Discussed a fascinating idea for a foundation model tool at lunch today: interactive navigation in embedding space.
Right now, you prompt most generative models with human language. That works, but it’s imprecise and coarse. If you’re generating an image of an outside scene, and you want the sunlight ever so slightly brighter, you could add the phrase “and ever so slightly brighter” to the prompt, and it might work, but it’s clunky, and not great, and clearly doesn’t scale. Maybe good enough for recreational use cases; clearly not professional grade.
What you really want to do is move your target in embedding space directly, without the lossy indirection of going through human language. Ideally, you’d have a dial that mapped directly to sunlight luminance, and you could bump it up just a bit. Similar to temperature for LLMs, but for fine control over direction and distance in high-dimensionality embedding space, as opposed to overall stochasticity.
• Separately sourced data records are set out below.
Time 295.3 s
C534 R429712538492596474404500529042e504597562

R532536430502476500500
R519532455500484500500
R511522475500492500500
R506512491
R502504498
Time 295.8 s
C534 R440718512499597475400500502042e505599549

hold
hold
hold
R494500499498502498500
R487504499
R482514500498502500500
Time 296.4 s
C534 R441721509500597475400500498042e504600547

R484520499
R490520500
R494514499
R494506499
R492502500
Imagine a big mixing board at a professional music studio. You generate an initial image as a starting point, and the model analyzes it and gives you the top 100 principal components as vectors in embedding space, each [grounded](
https://techcommunity.microsoft.com/blog/fasttrackforazureblog/grounding-llms/3843857 ) to the closest embedding and human word that describes them. Smiles, spikiness, wood, buttons, height above the ground, crowd density, all sorts of concepts, each with a knob you can dial up or down. They won’t be entirely independent, so cranking up smiles may also move the warmth, happiness, and sociability knobs, which is ok.
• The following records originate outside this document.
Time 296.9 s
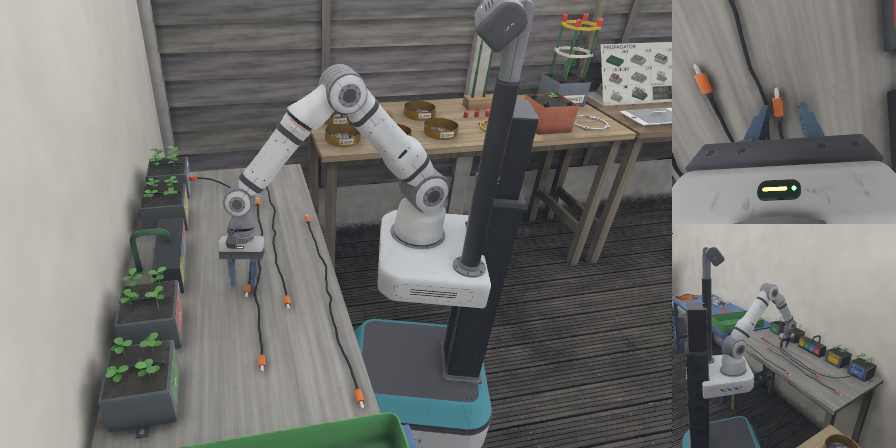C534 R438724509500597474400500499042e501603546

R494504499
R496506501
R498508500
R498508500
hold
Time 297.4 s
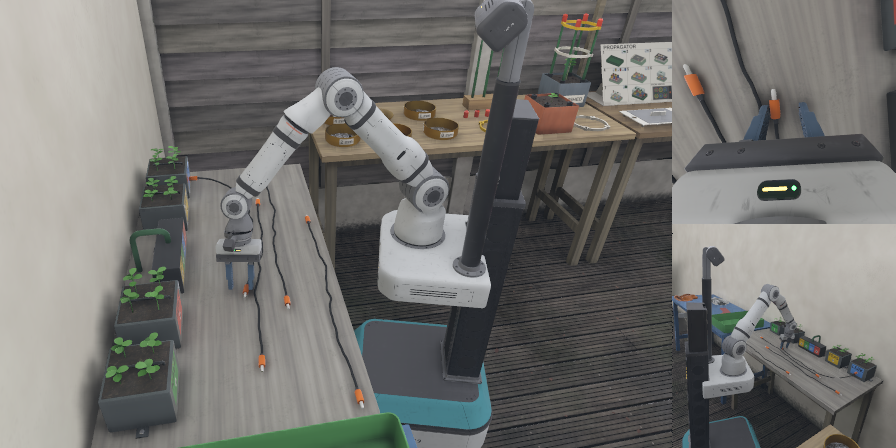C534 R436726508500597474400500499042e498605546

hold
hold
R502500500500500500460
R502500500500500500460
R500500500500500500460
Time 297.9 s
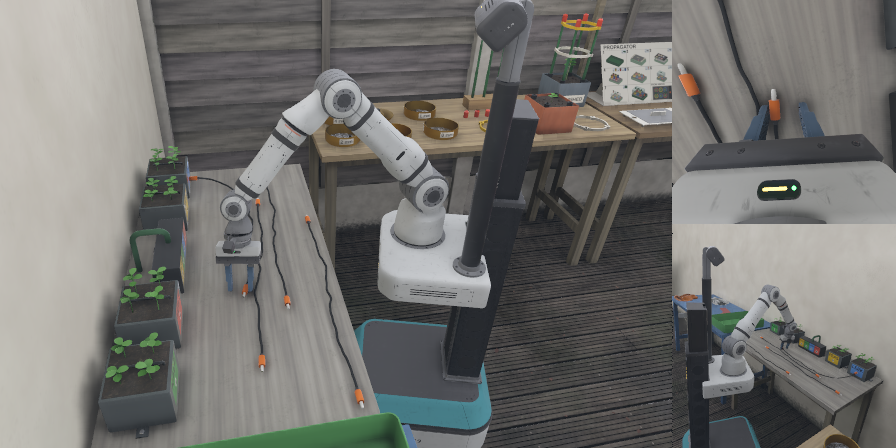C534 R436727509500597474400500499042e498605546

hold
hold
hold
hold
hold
It’s a complicated UI! Definitely not as approachable as “just type into the text box.” And typing into a text box has gotten us pretty far! But if we’re stuck with human language as our main interface to generative models, that’s extremely limiting. Professionals won’t tolerate that for long; they need more powerful, fine grained interfaces that give them a high degree of interactive control and ability to iterate. Language prompts may have gotten us here, as they say, but they may not get us there.
AI researchers will note that this has lots of prior art in grounding and interpretability, among other areas. I’m no expert, I’d love to hear any thoughts!